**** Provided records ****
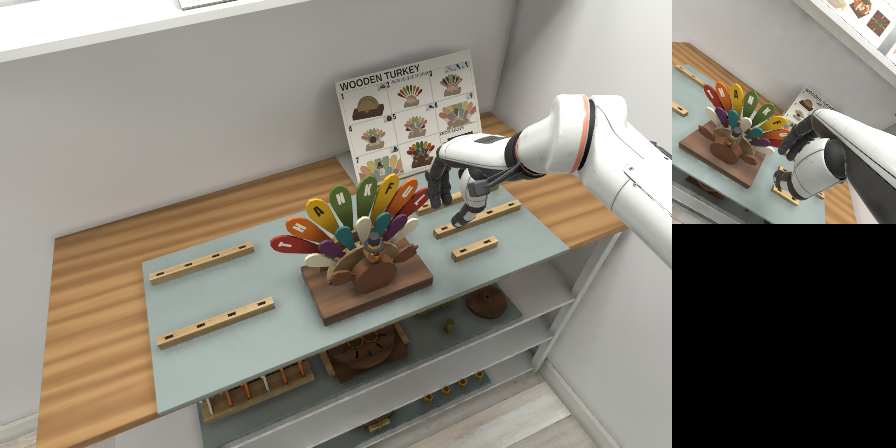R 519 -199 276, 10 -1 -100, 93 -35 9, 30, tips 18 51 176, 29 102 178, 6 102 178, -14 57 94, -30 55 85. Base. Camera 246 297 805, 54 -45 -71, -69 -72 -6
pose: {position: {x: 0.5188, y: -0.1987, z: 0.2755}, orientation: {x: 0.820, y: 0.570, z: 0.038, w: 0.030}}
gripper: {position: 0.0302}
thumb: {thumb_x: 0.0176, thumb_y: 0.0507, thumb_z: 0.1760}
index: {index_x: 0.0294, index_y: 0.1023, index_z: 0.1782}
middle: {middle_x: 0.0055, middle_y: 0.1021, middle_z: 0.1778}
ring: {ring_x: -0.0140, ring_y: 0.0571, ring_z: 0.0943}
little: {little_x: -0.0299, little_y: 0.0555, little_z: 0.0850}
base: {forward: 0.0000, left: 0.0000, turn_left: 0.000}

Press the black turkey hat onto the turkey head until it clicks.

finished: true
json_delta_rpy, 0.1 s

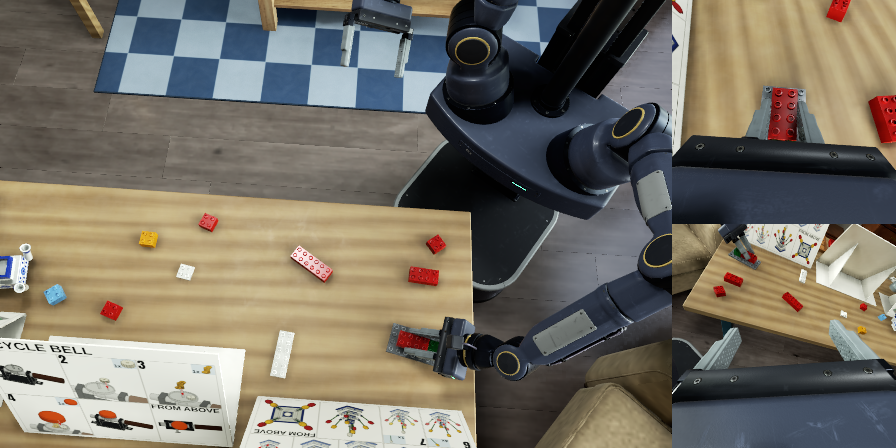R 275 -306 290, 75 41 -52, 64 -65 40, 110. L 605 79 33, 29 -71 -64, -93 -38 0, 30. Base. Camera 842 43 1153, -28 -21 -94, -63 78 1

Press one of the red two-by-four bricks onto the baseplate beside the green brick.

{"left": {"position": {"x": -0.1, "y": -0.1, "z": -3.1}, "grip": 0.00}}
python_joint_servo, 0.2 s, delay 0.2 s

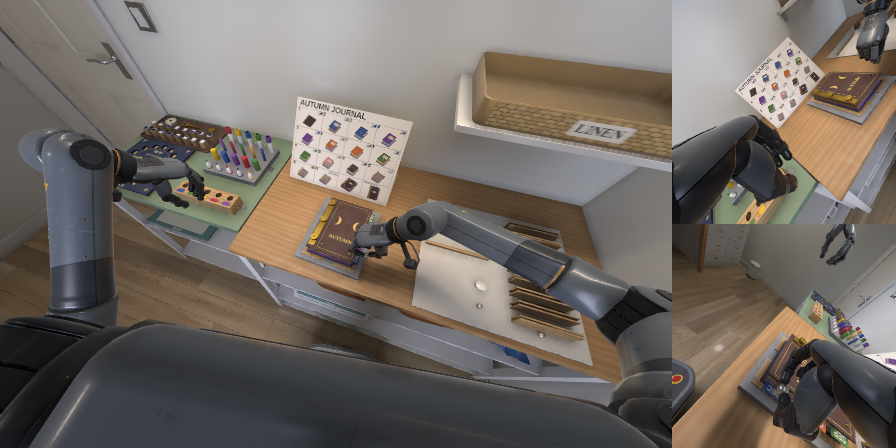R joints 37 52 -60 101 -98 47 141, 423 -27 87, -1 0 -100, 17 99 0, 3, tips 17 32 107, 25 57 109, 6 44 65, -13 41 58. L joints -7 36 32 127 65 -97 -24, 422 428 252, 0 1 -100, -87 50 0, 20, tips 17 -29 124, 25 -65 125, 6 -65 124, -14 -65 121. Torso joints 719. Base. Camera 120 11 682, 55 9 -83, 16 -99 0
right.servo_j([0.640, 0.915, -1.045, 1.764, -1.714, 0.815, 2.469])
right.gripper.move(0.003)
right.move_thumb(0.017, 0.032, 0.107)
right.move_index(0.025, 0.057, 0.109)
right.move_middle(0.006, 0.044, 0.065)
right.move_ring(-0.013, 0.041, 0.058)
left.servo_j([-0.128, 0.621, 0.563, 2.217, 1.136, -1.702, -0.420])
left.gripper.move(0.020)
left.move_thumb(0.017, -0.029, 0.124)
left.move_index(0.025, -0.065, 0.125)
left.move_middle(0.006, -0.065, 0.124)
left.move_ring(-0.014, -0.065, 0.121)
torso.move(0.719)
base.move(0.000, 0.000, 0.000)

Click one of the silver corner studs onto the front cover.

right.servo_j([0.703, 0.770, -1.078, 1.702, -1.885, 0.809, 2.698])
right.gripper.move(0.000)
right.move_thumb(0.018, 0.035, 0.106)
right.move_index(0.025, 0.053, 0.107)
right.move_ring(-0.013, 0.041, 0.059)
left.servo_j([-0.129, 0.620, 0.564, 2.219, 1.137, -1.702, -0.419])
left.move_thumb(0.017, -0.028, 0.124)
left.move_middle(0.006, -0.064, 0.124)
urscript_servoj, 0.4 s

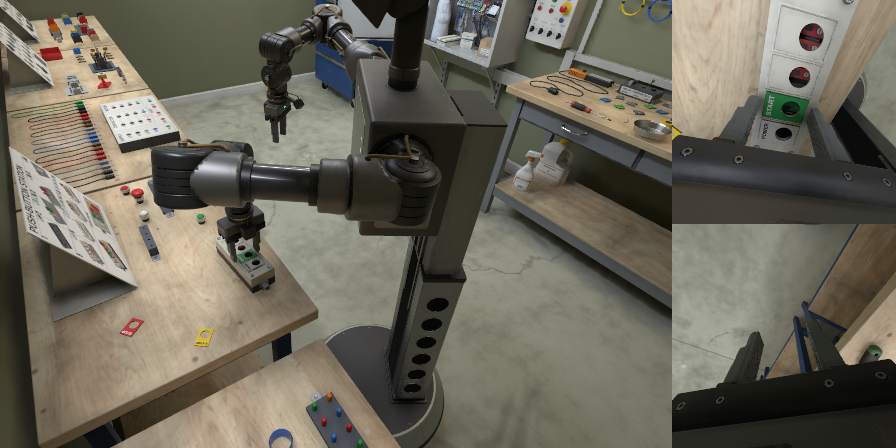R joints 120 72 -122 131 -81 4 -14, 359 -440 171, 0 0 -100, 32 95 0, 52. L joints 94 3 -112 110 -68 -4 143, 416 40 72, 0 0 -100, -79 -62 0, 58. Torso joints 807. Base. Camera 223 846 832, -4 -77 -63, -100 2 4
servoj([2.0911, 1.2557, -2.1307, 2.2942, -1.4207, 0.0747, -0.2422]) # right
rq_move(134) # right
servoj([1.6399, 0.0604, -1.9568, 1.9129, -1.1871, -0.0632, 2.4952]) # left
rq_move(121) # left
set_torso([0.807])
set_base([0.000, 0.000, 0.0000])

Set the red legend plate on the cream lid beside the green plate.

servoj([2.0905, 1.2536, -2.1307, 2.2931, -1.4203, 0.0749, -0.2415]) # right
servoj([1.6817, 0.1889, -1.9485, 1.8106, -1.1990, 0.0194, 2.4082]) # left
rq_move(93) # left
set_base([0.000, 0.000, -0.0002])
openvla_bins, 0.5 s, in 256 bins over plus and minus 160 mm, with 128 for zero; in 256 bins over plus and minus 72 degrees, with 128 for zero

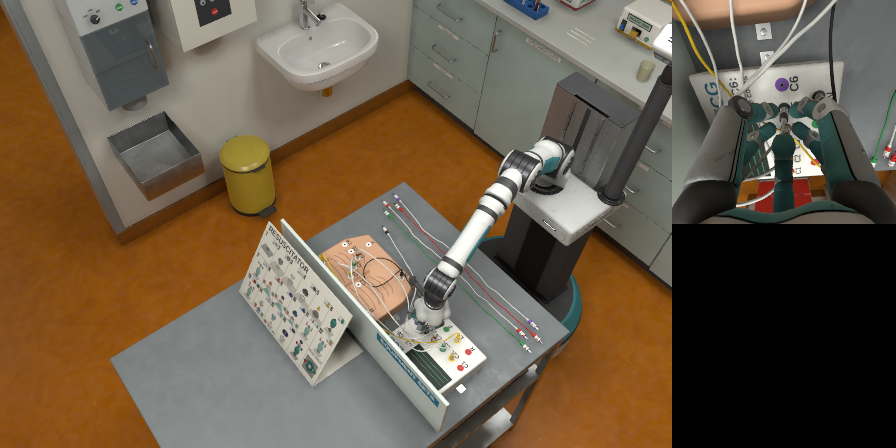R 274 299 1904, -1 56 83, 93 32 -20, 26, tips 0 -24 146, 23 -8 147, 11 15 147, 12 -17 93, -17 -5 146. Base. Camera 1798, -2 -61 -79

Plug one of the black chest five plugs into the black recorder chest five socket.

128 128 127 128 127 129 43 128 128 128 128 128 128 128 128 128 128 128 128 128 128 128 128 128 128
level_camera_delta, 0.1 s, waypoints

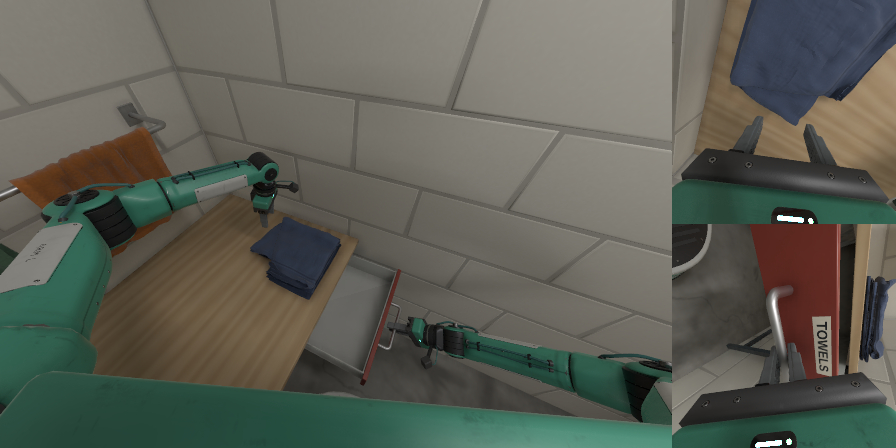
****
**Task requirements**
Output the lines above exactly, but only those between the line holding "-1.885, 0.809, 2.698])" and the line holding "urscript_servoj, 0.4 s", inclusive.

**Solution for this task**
right.servo_j([0.703, 0.770, -1.078, 1.702, -1.885, 0.809, 2.698])
right.gripper.move(0.000)
right.move_thumb(0.018, 0.035, 0.106)
right.move_index(0.025, 0.053, 0.107)
right.move_ring(-0.013, 0.041, 0.059)
left.servo_j([-0.129, 0.620, 0.564, 2.219, 1.137, -1.702, -0.419])
left.move_thumb(0.017, -0.028, 0.124)
left.move_middle(0.006, -0.064, 0.124)
urscript_servoj, 0.4 s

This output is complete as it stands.